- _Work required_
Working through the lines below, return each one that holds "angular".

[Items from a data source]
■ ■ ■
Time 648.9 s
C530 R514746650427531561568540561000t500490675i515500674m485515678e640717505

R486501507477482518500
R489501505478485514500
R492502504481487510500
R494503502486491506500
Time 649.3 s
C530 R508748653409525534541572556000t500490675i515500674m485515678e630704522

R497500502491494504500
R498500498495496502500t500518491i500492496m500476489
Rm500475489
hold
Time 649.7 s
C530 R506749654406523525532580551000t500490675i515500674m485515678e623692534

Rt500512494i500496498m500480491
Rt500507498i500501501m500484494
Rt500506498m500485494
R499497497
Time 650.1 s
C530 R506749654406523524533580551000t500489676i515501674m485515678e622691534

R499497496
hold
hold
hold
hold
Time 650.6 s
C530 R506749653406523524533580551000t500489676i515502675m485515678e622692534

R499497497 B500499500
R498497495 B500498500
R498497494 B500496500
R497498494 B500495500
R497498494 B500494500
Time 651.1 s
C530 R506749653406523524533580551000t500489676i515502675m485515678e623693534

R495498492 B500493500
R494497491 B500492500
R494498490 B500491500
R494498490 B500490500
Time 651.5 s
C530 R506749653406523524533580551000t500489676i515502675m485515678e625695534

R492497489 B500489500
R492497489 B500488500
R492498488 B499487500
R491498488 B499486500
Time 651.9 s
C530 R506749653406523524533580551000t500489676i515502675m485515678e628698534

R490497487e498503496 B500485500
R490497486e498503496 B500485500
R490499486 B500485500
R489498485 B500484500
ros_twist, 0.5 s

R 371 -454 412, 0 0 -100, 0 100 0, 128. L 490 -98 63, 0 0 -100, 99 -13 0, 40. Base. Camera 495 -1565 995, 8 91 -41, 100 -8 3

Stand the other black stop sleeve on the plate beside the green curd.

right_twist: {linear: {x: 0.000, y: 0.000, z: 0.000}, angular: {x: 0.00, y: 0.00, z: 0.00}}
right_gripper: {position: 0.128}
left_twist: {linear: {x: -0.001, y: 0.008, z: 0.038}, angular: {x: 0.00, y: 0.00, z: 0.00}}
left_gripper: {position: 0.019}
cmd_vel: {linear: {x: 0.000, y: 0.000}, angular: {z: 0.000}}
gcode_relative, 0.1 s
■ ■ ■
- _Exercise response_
right_twist: {linear: {x: 0.000, y: 0.000, z: 0.000}, angular: {x: 0.00, y: 0.00, z: 0.00}}
left_twist: {linear: {x: -0.001, y: 0.008, z: 0.038}, angular: {x: 0.00, y: 0.00, z: 0.00}}
cmd_vel: {linear: {x: 0.000, y: 0.000}, angular: {z: 0.000}}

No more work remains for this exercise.